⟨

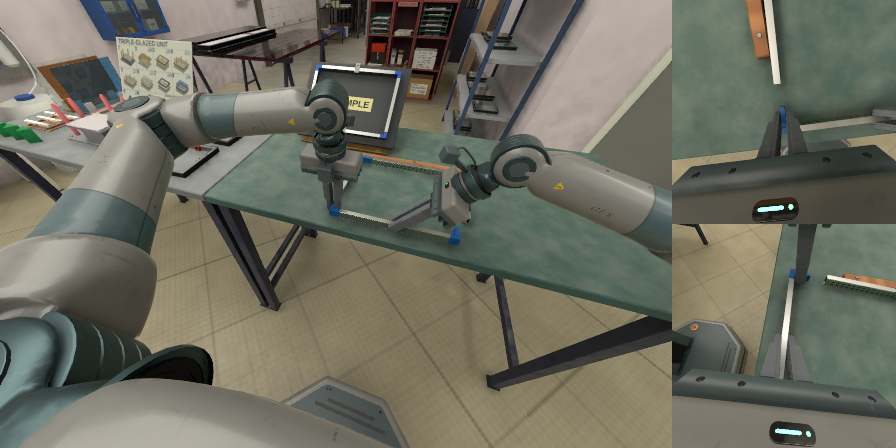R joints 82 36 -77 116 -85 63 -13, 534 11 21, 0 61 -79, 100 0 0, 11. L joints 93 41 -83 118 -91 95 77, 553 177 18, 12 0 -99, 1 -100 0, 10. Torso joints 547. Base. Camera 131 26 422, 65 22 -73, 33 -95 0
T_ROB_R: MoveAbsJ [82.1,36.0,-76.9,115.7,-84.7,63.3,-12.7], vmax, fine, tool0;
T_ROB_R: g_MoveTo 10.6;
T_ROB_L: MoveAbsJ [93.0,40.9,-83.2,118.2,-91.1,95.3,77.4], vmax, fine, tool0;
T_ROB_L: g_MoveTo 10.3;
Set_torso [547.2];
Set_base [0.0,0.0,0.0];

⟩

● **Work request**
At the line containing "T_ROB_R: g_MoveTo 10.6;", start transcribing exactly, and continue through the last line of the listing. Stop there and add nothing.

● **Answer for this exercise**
T_ROB_R: g_MoveTo 10.6;
T_ROB_L: MoveAbsJ [93.0,40.9,-83.2,118.2,-91.1,95.3,77.4], vmax, fine, tool0;
T_ROB_L: g_MoveTo 10.3;
Set_torso [547.2];
Set_base [0.0,0.0,0.0];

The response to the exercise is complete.